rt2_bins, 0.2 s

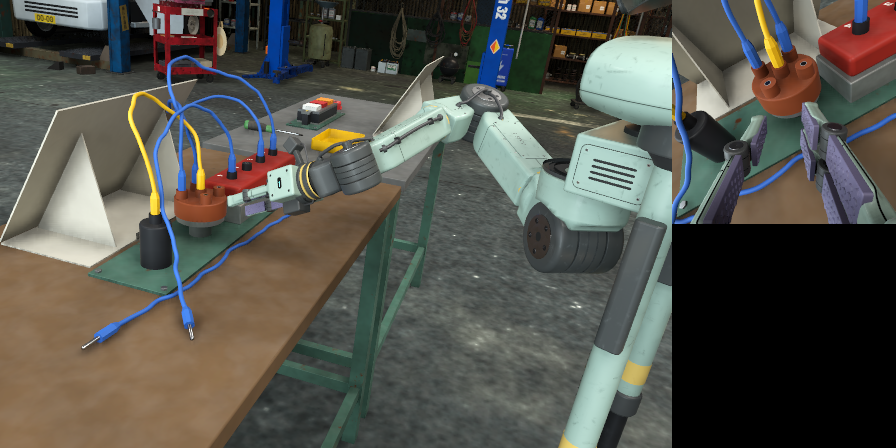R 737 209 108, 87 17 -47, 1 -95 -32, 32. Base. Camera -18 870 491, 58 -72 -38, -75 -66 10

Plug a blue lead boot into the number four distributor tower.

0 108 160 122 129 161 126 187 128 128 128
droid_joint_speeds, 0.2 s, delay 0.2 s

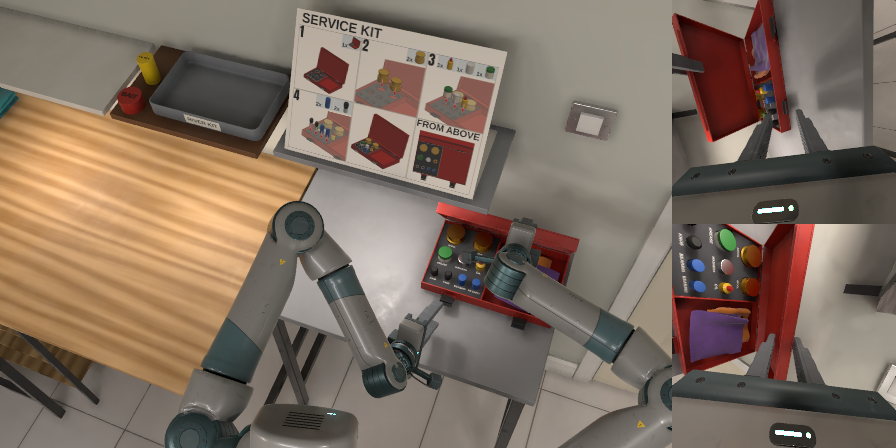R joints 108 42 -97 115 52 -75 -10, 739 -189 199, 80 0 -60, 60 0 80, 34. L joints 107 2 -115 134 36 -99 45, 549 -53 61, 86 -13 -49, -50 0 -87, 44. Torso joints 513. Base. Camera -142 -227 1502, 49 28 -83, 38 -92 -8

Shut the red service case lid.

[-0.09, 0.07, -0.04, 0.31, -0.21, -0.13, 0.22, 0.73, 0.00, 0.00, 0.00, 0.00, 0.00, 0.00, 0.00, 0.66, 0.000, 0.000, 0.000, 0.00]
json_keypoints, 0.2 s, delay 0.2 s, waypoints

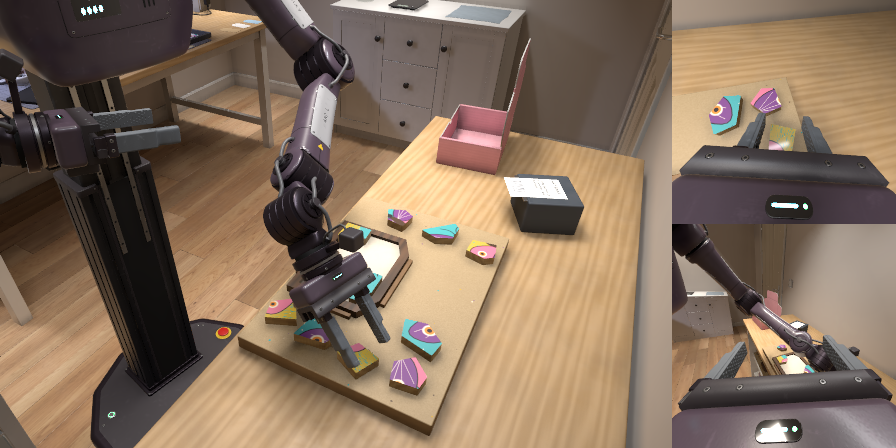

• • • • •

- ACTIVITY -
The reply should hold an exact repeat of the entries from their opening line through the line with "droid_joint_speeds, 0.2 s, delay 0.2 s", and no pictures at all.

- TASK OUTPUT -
rt2_bins, 0.2 s

R 737 209 108, 87 17 -47, 1 -95 -32, 32. Base. Camera -18 870 491, 58 -72 -38, -75 -66 10

Plug a blue lead boot into the number four distributor tower.

0 108 160 122 129 161 126 187 128 128 128
droid_joint_speeds, 0.2 s, delay 0.2 s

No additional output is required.